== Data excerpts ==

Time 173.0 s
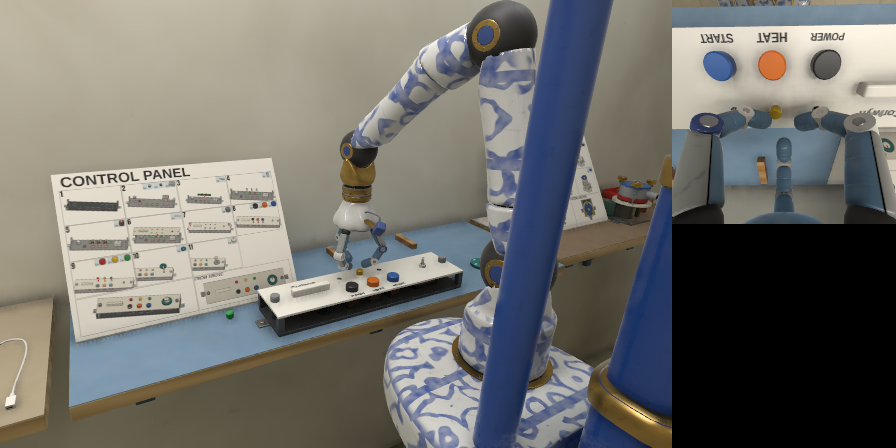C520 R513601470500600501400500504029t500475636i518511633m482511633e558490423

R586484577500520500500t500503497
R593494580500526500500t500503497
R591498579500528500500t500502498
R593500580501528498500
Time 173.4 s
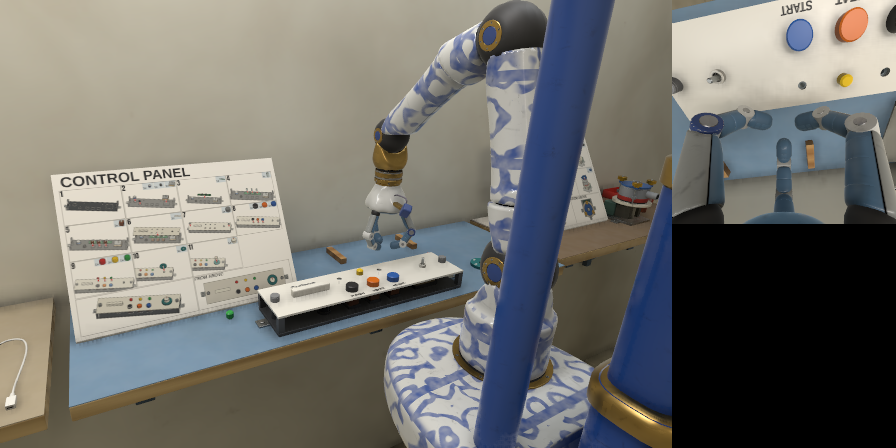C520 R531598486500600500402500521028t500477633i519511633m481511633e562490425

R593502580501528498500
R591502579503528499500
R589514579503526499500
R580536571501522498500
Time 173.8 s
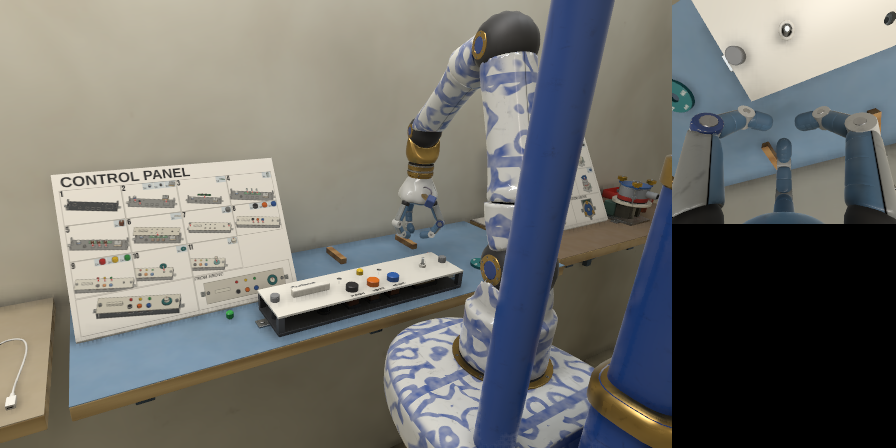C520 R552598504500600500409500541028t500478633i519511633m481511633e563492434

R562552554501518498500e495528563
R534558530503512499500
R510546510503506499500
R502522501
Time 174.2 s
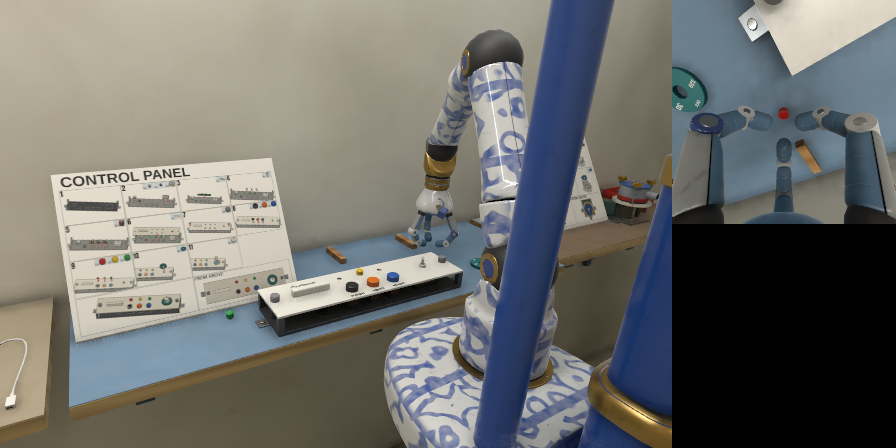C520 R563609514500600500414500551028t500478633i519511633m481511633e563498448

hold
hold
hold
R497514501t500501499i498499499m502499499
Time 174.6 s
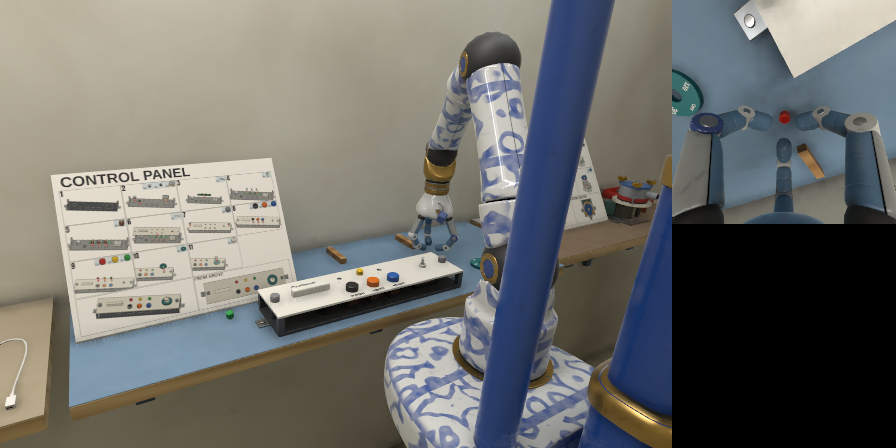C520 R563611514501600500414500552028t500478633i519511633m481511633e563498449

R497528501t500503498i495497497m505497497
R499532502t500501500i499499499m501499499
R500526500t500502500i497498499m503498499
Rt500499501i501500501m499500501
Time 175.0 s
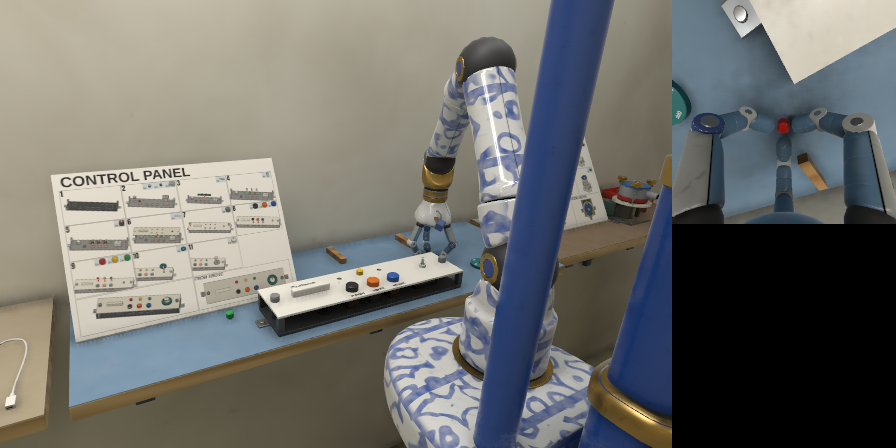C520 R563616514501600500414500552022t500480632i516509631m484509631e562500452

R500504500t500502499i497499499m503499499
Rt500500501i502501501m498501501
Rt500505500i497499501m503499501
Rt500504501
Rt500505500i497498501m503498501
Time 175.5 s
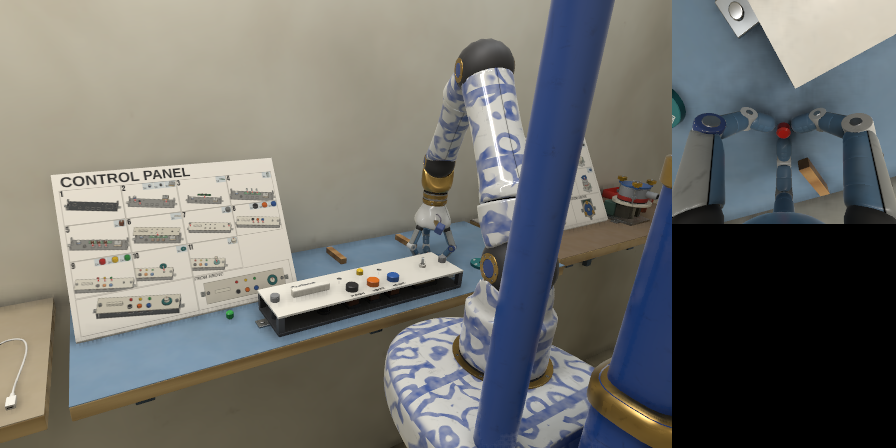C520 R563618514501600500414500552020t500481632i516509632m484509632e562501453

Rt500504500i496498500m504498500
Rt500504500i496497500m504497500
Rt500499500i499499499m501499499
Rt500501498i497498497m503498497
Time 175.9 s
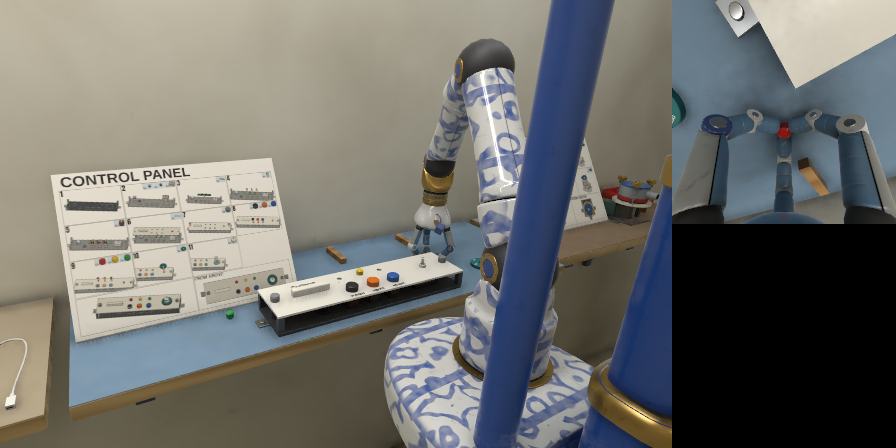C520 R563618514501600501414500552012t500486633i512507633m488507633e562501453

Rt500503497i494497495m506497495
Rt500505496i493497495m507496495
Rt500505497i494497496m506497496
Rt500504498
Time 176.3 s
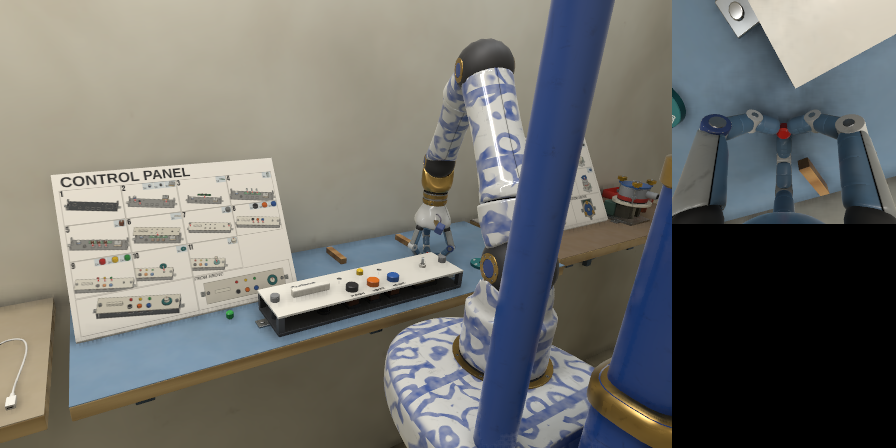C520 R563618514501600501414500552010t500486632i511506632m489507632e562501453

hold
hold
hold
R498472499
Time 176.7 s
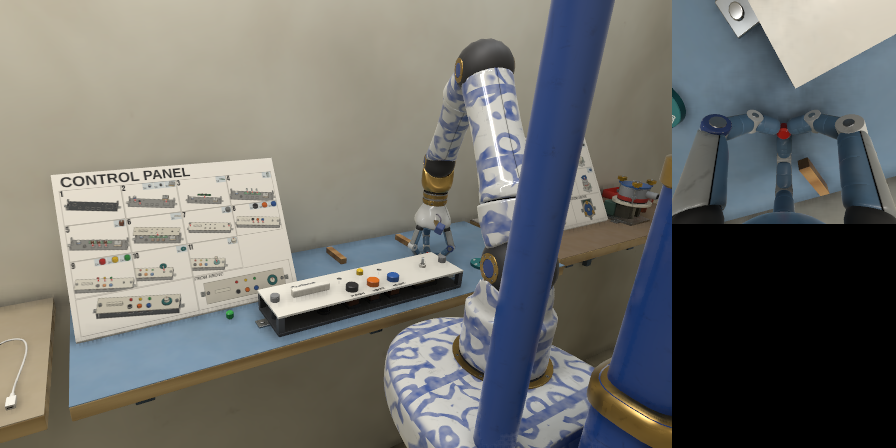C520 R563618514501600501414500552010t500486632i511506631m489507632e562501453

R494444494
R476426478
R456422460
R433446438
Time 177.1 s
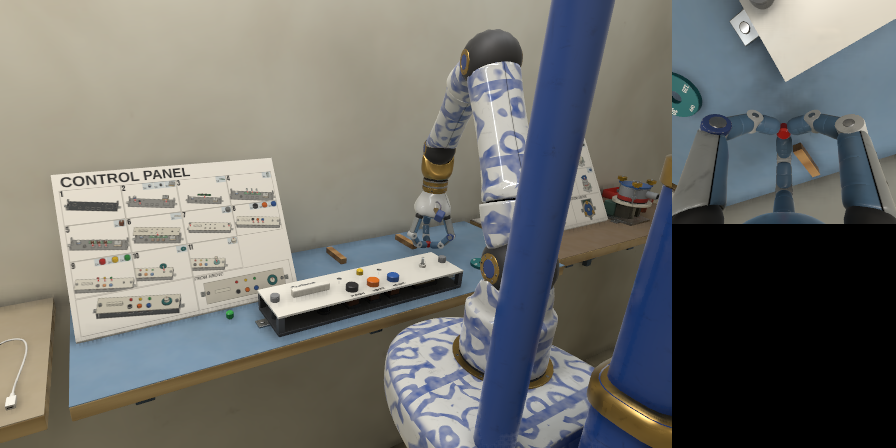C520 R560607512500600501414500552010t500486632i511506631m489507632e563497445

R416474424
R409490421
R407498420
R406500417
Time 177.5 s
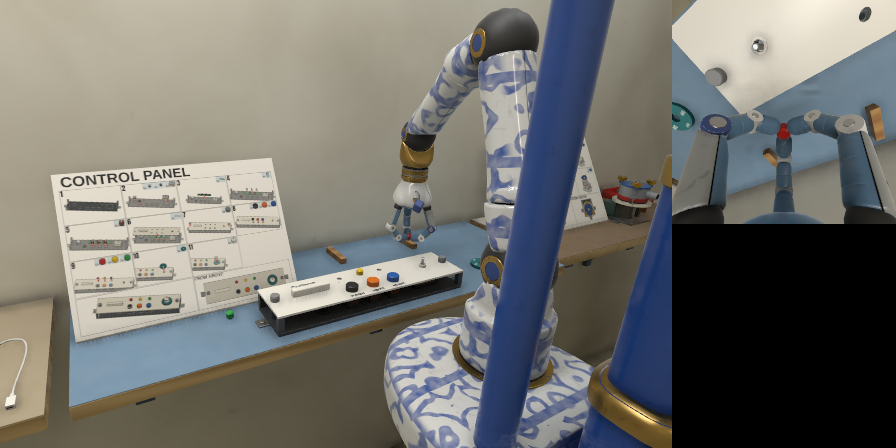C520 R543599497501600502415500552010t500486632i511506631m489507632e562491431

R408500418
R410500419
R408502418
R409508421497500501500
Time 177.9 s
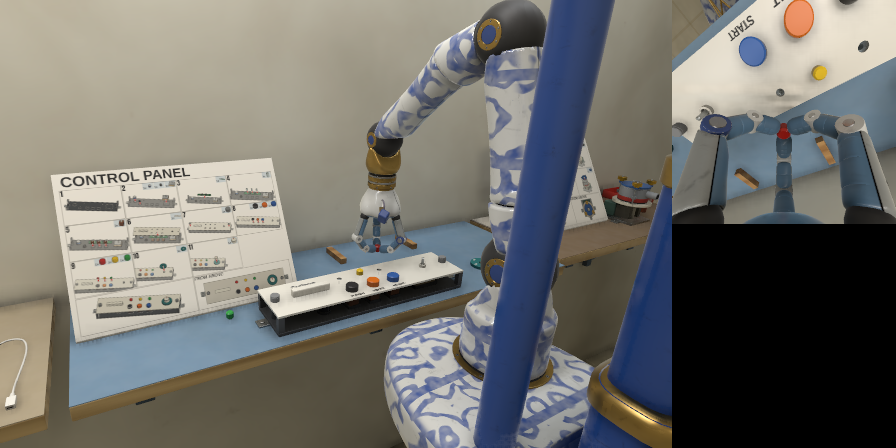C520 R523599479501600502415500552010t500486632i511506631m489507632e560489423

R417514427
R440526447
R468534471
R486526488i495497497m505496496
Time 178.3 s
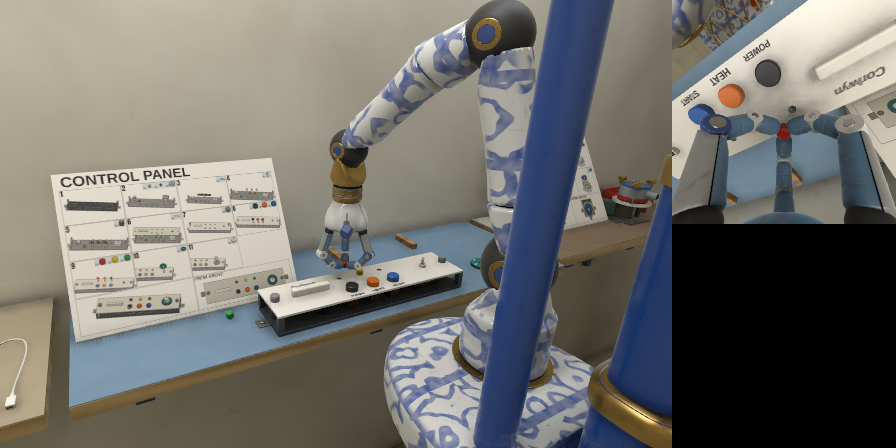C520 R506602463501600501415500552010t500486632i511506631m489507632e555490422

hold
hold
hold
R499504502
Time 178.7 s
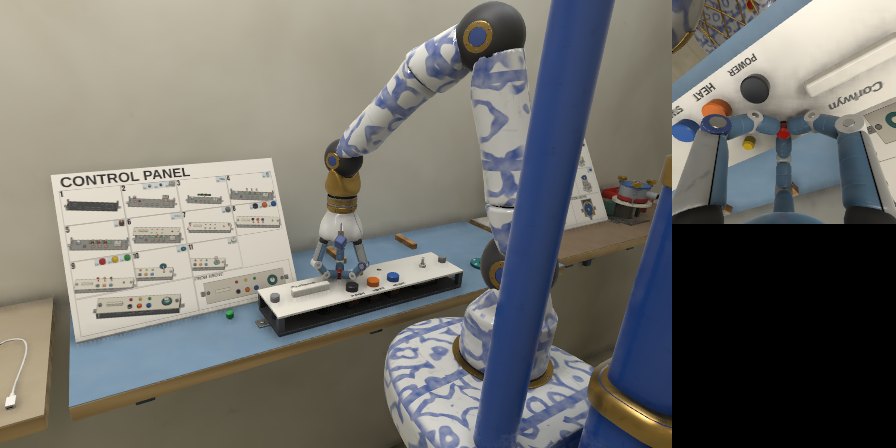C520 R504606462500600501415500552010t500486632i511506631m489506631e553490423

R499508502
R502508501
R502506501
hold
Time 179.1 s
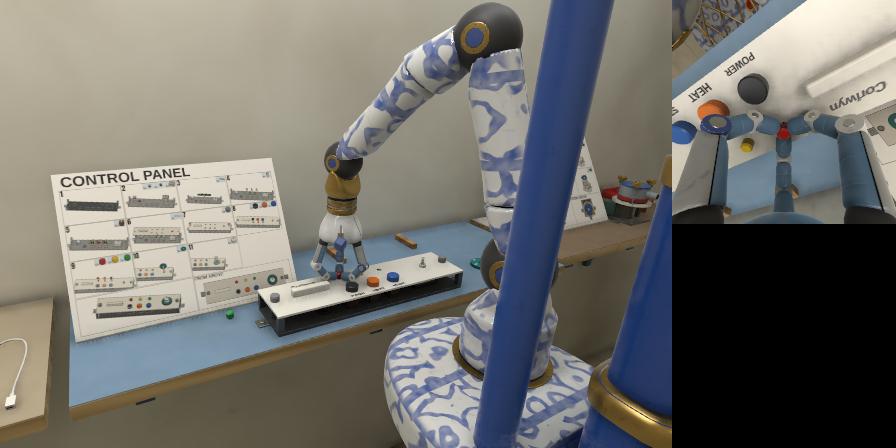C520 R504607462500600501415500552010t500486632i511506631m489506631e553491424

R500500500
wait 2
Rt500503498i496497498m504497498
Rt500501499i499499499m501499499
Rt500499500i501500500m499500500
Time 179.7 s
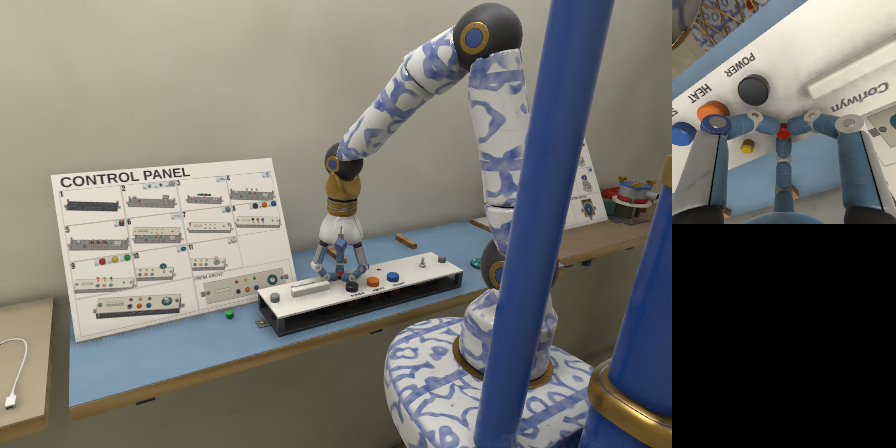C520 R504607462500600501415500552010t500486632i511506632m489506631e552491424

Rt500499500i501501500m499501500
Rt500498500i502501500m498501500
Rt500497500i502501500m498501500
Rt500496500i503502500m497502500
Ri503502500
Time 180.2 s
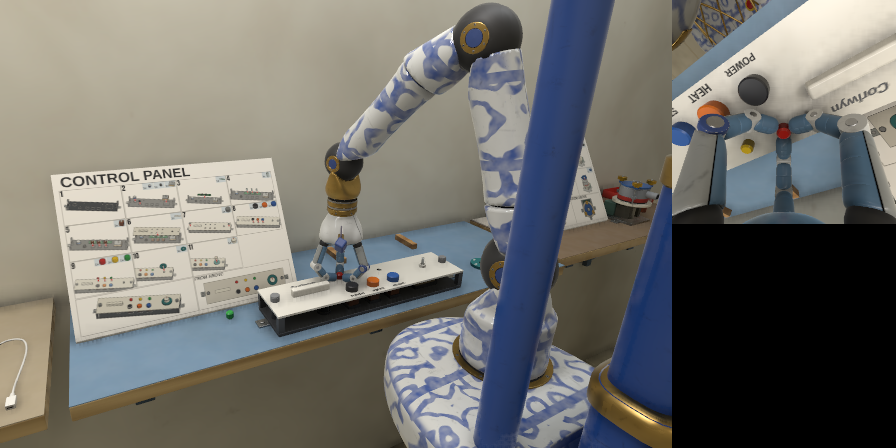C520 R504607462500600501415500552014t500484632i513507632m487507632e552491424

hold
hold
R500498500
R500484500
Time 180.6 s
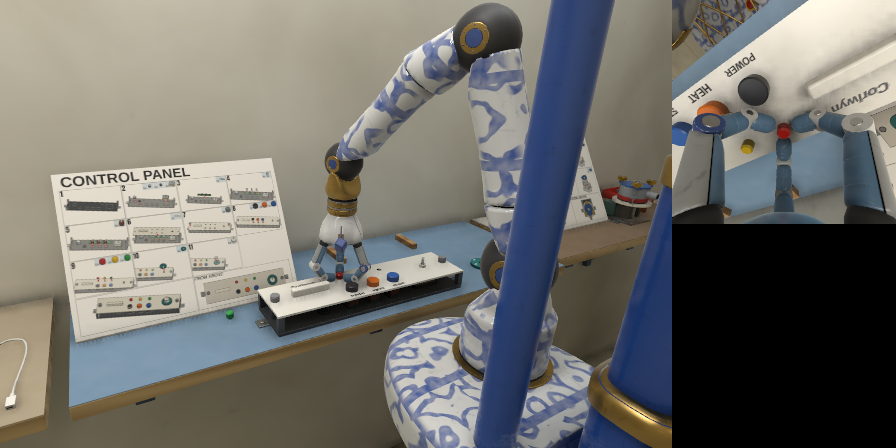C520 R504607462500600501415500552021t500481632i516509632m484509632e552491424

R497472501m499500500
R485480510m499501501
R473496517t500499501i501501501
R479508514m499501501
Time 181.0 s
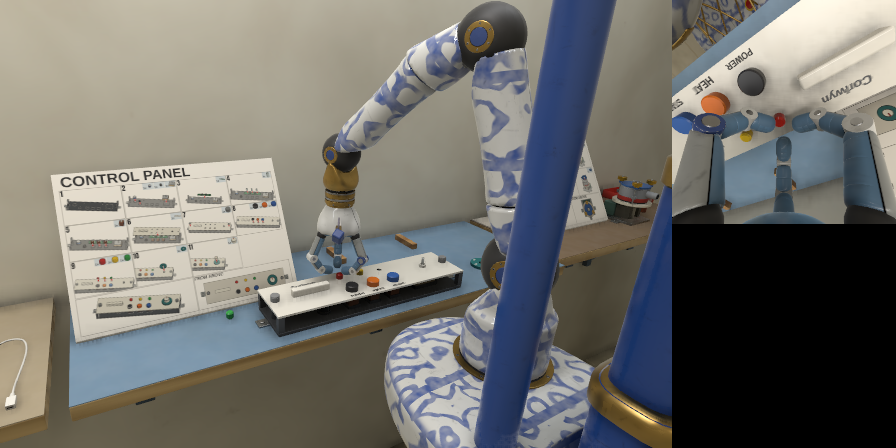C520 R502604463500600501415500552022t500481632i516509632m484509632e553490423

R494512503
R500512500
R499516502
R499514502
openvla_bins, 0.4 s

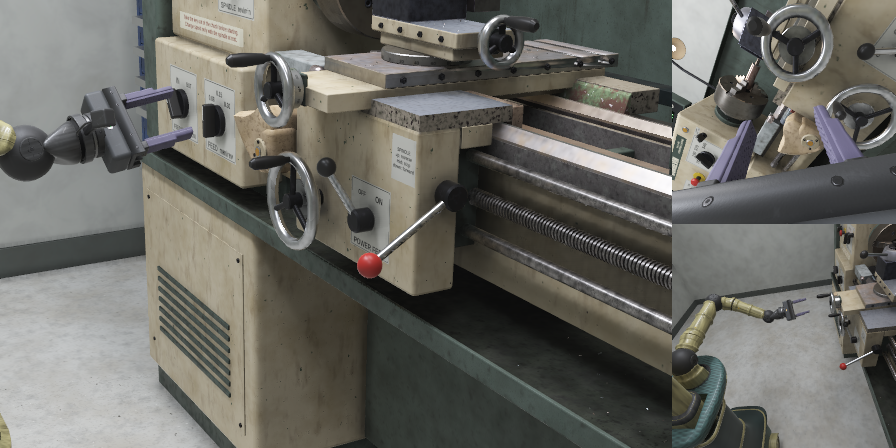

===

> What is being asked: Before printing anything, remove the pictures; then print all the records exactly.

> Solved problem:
Time 173.0 s
C520 R513601470500600501400500504029t500475636i518511633m482511633e558490423

R586484577500520500500t500503497
R593494580500526500500t500503497
R591498579500528500500t500502498
R593500580501528498500
Time 173.4 s
C520 R531598486500600500402500521028t500477633i519511633m481511633e562490425

R593502580501528498500
R591502579503528499500
R589514579503526499500
R580536571501522498500
Time 173.8 s
C520 R552598504500600500409500541028t500478633i519511633m481511633e563492434

R562552554501518498500e495528563
R534558530503512499500
R510546510503506499500
R502522501
Time 174.2 s
C520 R563609514500600500414500551028t500478633i519511633m481511633e563498448

hold
hold
hold
R497514501t500501499i498499499m502499499
Time 174.6 s
C520 R563611514501600500414500552028t500478633i519511633m481511633e563498449

R497528501t500503498i495497497m505497497
R499532502t500501500i499499499m501499499
R500526500t500502500i497498499m503498499
Rt500499501i501500501m499500501
Time 175.0 s
C520 R563616514501600500414500552022t500480632i516509631m484509631e562500452

R500504500t500502499i497499499m503499499
Rt500500501i502501501m498501501
Rt500505500i497499501m503499501
Rt500504501
Rt500505500i497498501m503498501
Time 175.5 s
C520 R563618514501600500414500552020t500481632i516509632m484509632e562501453

Rt500504500i496498500m504498500
Rt500504500i496497500m504497500
Rt500499500i499499499m501499499
Rt500501498i497498497m503498497
Time 175.9 s
C520 R563618514501600501414500552012t500486633i512507633m488507633e562501453

Rt500503497i494497495m506497495
Rt500505496i493497495m507496495
Rt500505497i494497496m506497496
Rt500504498
Time 176.3 s
C520 R563618514501600501414500552010t500486632i511506632m489507632e562501453

hold
hold
hold
R498472499
Time 176.7 s
C520 R563618514501600501414500552010t500486632i511506631m489507632e562501453

R494444494
R476426478
R456422460
R433446438
Time 177.1 s
C520 R560607512500600501414500552010t500486632i511506631m489507632e563497445

R416474424
R409490421
R407498420
R406500417
Time 177.5 s
C520 R543599497501600502415500552010t500486632i511506631m489507632e562491431

R408500418
R410500419
R408502418
R409508421497500501500
Time 177.9 s
C520 R523599479501600502415500552010t500486632i511506631m489507632e560489423

R417514427
R440526447
R468534471
R486526488i495497497m505496496
Time 178.3 s
C520 R506602463501600501415500552010t500486632i511506631m489507632e555490422

hold
hold
hold
R499504502
Time 178.7 s
C520 R504606462500600501415500552010t500486632i511506631m489506631e553490423

R499508502
R502508501
R502506501
hold
Time 179.1 s
C520 R504607462500600501415500552010t500486632i511506631m489506631e553491424

R500500500
wait 2
Rt500503498i496497498m504497498
Rt500501499i499499499m501499499
Rt500499500i501500500m499500500
Time 179.7 s
C520 R504607462500600501415500552010t500486632i511506632m489506631e552491424

Rt500499500i501501500m499501500
Rt500498500i502501500m498501500
Rt500497500i502501500m498501500
Rt500496500i503502500m497502500
Ri503502500
Time 180.2 s
C520 R504607462500600501415500552014t500484632i513507632m487507632e552491424

hold
hold
R500498500
R500484500
Time 180.6 s
C520 R504607462500600501415500552021t500481632i516509632m484509632e552491424

R497472501m499500500
R485480510m499501501
R473496517t500499501i501501501
R479508514m499501501
Time 181.0 s
C520 R502604463500600501415500552022t500481632i516509632m484509632e553490423

R494512503
R500512500
R499516502
R499514502
openvla_bins, 0.4 s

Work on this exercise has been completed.